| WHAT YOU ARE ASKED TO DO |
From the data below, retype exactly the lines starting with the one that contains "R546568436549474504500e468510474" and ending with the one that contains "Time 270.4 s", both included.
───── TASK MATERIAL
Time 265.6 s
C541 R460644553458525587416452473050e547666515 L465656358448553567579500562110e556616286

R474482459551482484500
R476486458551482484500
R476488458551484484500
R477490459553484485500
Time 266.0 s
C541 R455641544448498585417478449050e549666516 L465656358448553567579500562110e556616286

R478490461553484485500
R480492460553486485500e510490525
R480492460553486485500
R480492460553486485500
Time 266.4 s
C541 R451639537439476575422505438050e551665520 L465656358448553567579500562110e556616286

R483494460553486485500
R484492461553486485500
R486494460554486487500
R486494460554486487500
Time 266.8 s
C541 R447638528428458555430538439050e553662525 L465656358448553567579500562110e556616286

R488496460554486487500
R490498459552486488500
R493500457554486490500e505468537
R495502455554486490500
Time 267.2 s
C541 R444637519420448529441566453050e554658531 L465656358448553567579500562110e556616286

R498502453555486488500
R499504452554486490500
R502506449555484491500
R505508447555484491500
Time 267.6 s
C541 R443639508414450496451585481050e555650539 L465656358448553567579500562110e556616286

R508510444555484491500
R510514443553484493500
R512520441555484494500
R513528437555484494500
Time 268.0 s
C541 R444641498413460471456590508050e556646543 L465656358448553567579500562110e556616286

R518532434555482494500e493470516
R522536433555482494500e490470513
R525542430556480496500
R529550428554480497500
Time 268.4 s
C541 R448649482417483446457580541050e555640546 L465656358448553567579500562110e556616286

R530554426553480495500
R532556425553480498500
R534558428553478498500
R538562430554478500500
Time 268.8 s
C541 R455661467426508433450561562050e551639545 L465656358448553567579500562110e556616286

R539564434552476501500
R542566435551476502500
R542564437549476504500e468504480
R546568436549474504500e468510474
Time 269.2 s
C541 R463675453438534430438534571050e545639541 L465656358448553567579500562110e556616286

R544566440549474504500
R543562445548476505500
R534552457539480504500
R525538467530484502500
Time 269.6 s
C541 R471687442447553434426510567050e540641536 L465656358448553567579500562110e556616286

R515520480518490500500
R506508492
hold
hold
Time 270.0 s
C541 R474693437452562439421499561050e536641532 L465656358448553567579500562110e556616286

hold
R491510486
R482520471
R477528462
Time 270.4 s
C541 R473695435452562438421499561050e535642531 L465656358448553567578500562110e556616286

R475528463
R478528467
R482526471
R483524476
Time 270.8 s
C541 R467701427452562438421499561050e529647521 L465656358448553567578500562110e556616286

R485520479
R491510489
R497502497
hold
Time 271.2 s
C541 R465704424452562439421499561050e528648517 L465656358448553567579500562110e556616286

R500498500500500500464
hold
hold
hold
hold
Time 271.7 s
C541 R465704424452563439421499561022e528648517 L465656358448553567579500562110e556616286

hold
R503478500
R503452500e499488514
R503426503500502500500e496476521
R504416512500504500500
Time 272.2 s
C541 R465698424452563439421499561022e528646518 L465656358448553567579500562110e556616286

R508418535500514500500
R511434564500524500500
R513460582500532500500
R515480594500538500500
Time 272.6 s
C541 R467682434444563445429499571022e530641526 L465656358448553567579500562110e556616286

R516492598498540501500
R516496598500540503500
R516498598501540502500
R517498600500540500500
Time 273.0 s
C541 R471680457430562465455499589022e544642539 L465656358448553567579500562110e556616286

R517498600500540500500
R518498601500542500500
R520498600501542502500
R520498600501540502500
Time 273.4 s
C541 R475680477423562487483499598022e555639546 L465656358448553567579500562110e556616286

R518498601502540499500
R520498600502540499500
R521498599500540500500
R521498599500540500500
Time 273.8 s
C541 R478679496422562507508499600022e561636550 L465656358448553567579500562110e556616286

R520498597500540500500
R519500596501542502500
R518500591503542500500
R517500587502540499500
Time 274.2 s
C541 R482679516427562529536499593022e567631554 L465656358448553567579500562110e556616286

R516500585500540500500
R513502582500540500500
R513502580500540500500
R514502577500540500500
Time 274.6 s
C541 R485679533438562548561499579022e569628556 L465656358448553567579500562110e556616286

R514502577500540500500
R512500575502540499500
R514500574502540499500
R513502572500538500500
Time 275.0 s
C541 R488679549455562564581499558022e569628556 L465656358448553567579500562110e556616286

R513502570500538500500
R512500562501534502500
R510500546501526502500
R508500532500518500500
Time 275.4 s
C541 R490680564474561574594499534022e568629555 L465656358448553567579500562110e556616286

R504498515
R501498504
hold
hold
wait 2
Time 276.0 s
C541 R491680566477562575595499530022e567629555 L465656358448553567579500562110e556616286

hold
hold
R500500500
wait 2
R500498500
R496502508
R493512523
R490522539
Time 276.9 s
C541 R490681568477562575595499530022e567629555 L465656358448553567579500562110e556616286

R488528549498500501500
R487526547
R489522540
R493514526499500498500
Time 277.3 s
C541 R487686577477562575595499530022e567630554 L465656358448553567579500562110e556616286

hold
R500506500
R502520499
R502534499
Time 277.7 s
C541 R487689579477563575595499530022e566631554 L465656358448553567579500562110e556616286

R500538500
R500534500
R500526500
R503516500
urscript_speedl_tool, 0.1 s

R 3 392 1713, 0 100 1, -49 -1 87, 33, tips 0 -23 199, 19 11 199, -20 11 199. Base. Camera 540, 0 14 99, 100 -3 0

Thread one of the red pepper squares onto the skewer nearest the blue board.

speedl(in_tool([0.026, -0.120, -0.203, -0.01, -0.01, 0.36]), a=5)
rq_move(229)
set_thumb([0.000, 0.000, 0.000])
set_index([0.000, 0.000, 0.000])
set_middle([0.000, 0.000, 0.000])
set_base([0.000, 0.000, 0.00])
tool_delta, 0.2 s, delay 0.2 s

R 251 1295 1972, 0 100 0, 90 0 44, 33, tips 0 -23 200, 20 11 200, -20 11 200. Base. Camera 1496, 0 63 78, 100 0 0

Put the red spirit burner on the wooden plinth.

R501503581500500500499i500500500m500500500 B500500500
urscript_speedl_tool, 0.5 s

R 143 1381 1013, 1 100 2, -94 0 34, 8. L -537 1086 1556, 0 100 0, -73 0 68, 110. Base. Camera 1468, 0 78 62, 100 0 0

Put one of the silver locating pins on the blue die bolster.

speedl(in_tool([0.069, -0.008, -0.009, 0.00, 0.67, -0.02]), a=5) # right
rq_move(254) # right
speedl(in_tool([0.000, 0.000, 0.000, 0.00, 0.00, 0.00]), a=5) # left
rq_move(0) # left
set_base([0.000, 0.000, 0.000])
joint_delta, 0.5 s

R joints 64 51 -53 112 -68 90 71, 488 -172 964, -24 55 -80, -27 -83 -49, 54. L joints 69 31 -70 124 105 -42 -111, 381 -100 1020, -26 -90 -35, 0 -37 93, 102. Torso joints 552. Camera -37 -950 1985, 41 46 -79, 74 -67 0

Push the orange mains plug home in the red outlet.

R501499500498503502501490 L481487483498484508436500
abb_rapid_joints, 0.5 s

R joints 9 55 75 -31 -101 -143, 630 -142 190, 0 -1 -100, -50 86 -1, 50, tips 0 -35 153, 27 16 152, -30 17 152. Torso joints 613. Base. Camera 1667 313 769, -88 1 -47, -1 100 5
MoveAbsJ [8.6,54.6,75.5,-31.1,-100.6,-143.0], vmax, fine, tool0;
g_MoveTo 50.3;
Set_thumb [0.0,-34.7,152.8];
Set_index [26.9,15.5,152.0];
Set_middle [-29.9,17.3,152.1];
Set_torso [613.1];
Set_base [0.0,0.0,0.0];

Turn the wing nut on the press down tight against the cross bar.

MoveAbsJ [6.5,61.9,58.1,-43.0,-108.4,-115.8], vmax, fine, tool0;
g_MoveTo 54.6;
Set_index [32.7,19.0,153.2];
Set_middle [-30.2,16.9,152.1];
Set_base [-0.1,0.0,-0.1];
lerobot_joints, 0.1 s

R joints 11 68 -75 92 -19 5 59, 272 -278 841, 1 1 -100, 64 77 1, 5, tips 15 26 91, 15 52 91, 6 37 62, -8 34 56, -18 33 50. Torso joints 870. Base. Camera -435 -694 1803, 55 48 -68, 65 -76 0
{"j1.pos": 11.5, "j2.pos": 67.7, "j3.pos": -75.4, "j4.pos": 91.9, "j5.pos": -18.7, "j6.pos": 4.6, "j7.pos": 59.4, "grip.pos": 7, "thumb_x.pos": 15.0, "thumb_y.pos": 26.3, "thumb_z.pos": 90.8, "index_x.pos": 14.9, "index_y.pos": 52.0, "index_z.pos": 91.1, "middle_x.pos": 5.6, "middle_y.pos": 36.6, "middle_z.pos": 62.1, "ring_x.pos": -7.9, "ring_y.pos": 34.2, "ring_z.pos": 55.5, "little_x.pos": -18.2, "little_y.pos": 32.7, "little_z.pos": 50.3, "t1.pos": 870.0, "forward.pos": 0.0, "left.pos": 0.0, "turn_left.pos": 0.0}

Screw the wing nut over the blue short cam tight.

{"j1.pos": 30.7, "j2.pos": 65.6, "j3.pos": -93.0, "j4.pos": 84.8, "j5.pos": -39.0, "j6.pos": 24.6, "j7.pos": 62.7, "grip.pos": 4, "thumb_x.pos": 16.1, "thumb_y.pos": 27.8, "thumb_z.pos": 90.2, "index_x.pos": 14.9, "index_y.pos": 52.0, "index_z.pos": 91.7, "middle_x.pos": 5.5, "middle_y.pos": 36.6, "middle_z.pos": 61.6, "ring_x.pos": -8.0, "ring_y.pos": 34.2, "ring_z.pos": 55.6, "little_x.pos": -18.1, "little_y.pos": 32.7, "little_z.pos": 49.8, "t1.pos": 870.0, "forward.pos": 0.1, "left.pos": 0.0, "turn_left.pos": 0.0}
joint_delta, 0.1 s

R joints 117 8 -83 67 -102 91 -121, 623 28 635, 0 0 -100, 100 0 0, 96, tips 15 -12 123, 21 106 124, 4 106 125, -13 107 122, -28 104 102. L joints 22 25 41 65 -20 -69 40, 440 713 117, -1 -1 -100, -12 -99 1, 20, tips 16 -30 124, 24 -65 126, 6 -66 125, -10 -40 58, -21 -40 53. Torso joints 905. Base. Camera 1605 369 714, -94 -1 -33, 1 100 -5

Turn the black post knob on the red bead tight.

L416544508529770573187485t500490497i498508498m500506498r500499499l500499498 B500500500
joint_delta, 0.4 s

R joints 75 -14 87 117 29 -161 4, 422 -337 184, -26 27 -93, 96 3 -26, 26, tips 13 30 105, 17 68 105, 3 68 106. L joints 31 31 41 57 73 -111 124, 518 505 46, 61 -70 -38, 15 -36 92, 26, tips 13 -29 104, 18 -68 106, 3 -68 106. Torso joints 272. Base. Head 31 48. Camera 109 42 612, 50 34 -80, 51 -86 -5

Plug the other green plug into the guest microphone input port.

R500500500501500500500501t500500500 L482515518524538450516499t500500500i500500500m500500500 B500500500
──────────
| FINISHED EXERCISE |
R546568436549474504500e468510474
Time 269.2 s
C541 R463675453438534430438534571050e545639541 L465656358448553567579500562110e556616286

R544566440549474504500
R543562445548476505500
R534552457539480504500
R525538467530484502500
Time 269.6 s
C541 R471687442447553434426510567050e540641536 L465656358448553567579500562110e556616286

R515520480518490500500
R506508492
hold
hold
Time 270.0 s
C541 R474693437452562439421499561050e536641532 L465656358448553567579500562110e556616286

hold
R491510486
R482520471
R477528462
Time 270.4 s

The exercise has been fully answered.